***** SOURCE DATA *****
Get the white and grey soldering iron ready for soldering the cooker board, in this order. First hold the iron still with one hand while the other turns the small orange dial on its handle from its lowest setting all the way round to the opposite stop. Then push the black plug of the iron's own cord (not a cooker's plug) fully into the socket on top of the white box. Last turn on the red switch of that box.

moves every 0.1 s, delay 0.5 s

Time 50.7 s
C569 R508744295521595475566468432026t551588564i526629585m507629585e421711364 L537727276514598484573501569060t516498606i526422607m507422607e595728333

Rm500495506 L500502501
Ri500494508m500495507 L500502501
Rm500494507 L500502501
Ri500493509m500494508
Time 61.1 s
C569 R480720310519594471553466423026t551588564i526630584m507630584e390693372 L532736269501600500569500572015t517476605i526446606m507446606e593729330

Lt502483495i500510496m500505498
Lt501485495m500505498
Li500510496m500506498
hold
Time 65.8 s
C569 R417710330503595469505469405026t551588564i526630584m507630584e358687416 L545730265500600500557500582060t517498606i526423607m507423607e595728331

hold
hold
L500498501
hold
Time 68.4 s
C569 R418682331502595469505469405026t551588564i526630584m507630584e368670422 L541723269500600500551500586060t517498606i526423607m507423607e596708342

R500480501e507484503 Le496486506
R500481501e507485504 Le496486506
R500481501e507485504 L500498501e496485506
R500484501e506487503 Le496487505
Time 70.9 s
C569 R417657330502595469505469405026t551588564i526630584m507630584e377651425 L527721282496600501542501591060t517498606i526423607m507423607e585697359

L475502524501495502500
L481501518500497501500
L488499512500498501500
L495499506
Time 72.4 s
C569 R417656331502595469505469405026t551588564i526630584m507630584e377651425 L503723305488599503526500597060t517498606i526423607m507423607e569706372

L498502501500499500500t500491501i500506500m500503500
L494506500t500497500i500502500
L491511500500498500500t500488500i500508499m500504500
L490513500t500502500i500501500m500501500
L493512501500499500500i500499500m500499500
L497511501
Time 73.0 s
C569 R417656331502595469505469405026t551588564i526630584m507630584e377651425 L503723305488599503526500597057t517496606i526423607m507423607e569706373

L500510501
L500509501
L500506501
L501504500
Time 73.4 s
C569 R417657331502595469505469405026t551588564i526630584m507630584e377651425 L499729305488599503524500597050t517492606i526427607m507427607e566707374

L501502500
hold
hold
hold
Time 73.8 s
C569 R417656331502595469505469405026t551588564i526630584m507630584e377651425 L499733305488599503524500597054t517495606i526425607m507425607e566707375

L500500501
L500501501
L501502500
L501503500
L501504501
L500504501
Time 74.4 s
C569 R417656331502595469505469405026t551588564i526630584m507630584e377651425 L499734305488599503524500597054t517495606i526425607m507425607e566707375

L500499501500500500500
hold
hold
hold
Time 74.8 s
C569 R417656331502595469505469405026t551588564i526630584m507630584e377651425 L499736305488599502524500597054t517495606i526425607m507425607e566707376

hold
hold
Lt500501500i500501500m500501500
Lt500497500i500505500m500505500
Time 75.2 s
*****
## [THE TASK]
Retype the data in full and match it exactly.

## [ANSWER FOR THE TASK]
Get the white and grey soldering iron ready for soldering the cooker board, in this order. First hold the iron still with one hand while the other turns the small orange dial on its handle from its lowest setting all the way round to the opposite stop. Then push the black plug of the iron's own cord (not a cooker's plug) fully into the socket on top of the white box. Last turn on the red switch of that box.

moves every 0.1 s, delay 0.5 s

Time 50.7 s
C569 R508744295521595475566468432026t551588564i526629585m507629585e421711364 L537727276514598484573501569060t516498606i526422607m507422607e595728333

Rm500495506 L500502501
Ri500494508m500495507 L500502501
Rm500494507 L500502501
Ri500493509m500494508
Time 61.1 s
C569 R480720310519594471553466423026t551588564i526630584m507630584e390693372 L532736269501600500569500572015t517476605i526446606m507446606e593729330

Lt502483495i500510496m500505498
Lt501485495m500505498
Li500510496m500506498
hold
Time 65.8 s
C569 R417710330503595469505469405026t551588564i526630584m507630584e358687416 L545730265500600500557500582060t517498606i526423607m507423607e595728331

hold
hold
L500498501
hold
Time 68.4 s
C569 R418682331502595469505469405026t551588564i526630584m507630584e368670422 L541723269500600500551500586060t517498606i526423607m507423607e596708342

R500480501e507484503 Le496486506
R500481501e507485504 Le496486506
R500481501e507485504 L500498501e496485506
R500484501e506487503 Le496487505
Time 70.9 s
C569 R417657330502595469505469405026t551588564i526630584m507630584e377651425 L527721282496600501542501591060t517498606i526423607m507423607e585697359

L475502524501495502500
L481501518500497501500
L488499512500498501500
L495499506
Time 72.4 s
C569 R417656331502595469505469405026t551588564i526630584m507630584e377651425 L503723305488599503526500597060t517498606i526423607m507423607e569706372

L498502501500499500500t500491501i500506500m500503500
L494506500t500497500i500502500
L491511500500498500500t500488500i500508499m500504500
L490513500t500502500i500501500m500501500
L493512501500499500500i500499500m500499500
L497511501
Time 73.0 s
C569 R417656331502595469505469405026t551588564i526630584m507630584e377651425 L503723305488599503526500597057t517496606i526423607m507423607e569706373

L500510501
L500509501
L500506501
L501504500
Time 73.4 s
C569 R417657331502595469505469405026t551588564i526630584m507630584e377651425 L499729305488599503524500597050t517492606i526427607m507427607e566707374

L501502500
hold
hold
hold
Time 73.8 s
C569 R417656331502595469505469405026t551588564i526630584m507630584e377651425 L499733305488599503524500597054t517495606i526425607m507425607e566707375

L500500501
L500501501
L501502500
L501503500
L501504501
L500504501
Time 74.4 s
C569 R417656331502595469505469405026t551588564i526630584m507630584e377651425 L499734305488599503524500597054t517495606i526425607m507425607e566707375

L500499501500500500500
hold
hold
hold
Time 74.8 s
C569 R417656331502595469505469405026t551588564i526630584m507630584e377651425 L499736305488599502524500597054t517495606i526425607m507425607e566707376

hold
hold
Lt500501500i500501500m500501500
Lt500497500i500505500m500505500
Time 75.2 s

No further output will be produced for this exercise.